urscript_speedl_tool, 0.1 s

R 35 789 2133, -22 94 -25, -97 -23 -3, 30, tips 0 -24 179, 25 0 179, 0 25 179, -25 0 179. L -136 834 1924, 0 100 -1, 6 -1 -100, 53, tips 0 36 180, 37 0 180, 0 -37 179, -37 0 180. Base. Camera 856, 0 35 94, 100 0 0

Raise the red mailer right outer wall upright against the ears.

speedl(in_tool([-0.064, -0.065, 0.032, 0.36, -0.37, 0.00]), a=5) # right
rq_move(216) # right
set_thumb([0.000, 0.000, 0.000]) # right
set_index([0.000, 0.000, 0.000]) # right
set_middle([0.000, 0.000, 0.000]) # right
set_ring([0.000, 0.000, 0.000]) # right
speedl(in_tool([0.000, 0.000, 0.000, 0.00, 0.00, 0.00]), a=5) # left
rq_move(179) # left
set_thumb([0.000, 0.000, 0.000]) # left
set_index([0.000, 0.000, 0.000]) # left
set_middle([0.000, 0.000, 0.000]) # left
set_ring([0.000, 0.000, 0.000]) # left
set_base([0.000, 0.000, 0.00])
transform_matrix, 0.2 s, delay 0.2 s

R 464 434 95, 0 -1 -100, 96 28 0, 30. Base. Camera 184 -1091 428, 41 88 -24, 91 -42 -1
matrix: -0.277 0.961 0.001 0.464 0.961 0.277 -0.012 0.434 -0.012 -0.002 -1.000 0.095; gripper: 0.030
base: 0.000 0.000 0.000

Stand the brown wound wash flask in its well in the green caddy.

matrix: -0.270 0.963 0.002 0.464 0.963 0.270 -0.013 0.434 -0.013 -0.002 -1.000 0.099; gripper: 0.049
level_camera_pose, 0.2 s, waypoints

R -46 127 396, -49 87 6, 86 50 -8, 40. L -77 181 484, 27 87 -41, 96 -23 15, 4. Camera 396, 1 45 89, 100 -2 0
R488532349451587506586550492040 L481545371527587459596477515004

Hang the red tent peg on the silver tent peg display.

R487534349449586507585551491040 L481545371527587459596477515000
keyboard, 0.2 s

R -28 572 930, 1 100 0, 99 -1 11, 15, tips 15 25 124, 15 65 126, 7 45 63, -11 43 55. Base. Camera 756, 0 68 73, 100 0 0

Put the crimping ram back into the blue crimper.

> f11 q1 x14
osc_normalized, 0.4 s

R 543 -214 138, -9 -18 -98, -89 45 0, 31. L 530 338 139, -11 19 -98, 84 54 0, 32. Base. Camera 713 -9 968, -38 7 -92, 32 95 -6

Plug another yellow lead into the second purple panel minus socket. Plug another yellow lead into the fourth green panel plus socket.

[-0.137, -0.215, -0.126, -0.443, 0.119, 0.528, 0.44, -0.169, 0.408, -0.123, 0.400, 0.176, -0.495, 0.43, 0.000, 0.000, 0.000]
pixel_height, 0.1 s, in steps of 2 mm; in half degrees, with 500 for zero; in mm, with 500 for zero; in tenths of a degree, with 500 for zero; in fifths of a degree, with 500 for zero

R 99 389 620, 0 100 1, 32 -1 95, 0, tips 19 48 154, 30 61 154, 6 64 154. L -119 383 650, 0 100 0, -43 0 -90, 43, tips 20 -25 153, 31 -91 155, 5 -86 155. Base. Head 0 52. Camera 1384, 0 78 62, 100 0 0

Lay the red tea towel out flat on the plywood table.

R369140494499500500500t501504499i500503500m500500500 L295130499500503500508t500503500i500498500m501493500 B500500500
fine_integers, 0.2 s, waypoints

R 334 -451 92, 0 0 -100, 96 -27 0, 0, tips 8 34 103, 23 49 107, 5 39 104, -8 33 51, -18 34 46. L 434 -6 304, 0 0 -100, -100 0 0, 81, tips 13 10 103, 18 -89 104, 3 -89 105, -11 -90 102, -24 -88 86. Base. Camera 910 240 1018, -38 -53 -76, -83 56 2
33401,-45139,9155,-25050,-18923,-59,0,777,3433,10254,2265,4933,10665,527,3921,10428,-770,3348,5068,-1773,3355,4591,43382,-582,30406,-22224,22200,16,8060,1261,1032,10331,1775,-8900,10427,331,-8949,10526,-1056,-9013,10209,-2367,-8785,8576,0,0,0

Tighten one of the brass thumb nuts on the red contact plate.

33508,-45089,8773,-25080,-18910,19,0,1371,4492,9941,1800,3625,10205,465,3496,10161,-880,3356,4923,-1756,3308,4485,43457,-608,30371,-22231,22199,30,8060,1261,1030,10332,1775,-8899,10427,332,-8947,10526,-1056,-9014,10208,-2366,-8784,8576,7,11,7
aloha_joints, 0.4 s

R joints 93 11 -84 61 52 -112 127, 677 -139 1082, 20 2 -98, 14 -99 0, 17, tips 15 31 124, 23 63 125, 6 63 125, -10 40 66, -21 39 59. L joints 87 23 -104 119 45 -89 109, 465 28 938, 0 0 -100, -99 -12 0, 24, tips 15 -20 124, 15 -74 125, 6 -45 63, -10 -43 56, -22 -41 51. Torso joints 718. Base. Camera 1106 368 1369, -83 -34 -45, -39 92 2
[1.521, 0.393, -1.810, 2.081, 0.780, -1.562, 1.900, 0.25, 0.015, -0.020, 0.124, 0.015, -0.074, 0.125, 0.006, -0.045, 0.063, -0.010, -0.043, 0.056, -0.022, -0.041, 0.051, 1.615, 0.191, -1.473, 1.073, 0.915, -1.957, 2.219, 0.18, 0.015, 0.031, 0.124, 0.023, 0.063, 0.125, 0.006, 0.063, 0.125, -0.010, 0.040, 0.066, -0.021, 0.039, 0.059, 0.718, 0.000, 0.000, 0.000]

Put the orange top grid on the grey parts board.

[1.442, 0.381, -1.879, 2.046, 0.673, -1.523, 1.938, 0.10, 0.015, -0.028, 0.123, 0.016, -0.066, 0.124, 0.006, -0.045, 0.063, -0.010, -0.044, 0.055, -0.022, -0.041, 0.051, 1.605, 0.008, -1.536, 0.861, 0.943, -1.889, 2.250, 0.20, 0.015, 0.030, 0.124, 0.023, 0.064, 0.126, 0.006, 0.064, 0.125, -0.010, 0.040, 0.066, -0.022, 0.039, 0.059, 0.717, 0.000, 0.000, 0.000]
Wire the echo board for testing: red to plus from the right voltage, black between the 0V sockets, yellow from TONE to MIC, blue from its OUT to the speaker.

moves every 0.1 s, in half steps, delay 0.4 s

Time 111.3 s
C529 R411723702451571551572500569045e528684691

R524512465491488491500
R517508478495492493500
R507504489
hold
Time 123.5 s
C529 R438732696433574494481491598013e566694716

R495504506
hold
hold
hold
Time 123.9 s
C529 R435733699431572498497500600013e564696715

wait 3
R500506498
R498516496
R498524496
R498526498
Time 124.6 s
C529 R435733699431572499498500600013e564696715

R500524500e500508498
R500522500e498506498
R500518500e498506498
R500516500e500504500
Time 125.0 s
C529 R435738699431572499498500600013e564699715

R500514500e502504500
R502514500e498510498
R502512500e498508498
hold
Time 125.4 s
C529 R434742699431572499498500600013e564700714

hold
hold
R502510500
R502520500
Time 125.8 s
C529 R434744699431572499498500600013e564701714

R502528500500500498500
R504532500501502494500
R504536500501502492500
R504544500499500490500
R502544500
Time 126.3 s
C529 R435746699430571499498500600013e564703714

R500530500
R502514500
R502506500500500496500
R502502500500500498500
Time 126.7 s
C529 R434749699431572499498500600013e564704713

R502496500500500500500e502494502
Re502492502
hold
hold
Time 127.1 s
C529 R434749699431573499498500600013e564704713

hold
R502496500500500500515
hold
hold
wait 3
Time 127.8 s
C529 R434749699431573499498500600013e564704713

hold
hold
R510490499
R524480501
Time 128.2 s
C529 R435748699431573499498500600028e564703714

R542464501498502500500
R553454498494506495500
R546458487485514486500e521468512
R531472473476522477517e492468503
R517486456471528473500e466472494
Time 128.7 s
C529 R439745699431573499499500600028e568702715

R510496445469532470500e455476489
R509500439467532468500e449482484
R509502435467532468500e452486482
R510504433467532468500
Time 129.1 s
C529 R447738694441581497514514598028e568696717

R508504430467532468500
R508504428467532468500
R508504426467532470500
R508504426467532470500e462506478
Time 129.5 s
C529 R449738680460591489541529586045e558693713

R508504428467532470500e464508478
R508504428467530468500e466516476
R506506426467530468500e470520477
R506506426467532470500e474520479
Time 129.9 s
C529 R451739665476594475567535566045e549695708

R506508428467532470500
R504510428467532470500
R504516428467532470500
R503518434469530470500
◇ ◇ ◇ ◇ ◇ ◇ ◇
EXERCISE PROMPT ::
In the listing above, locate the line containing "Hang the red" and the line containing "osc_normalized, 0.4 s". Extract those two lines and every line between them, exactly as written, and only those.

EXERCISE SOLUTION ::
Hang the red tent peg on the silver tent peg display.

R487534349449586507585551491040 L481545371527587459596477515000
keyboard, 0.2 s

R -28 572 930, 1 100 0, 99 -1 11, 15, tips 15 25 124, 15 65 126, 7 45 63, -11 43 55. Base. Camera 756, 0 68 73, 100 0 0

Put the crimping ram back into the blue crimper.

> f11 q1 x14
osc_normalized, 0.4 s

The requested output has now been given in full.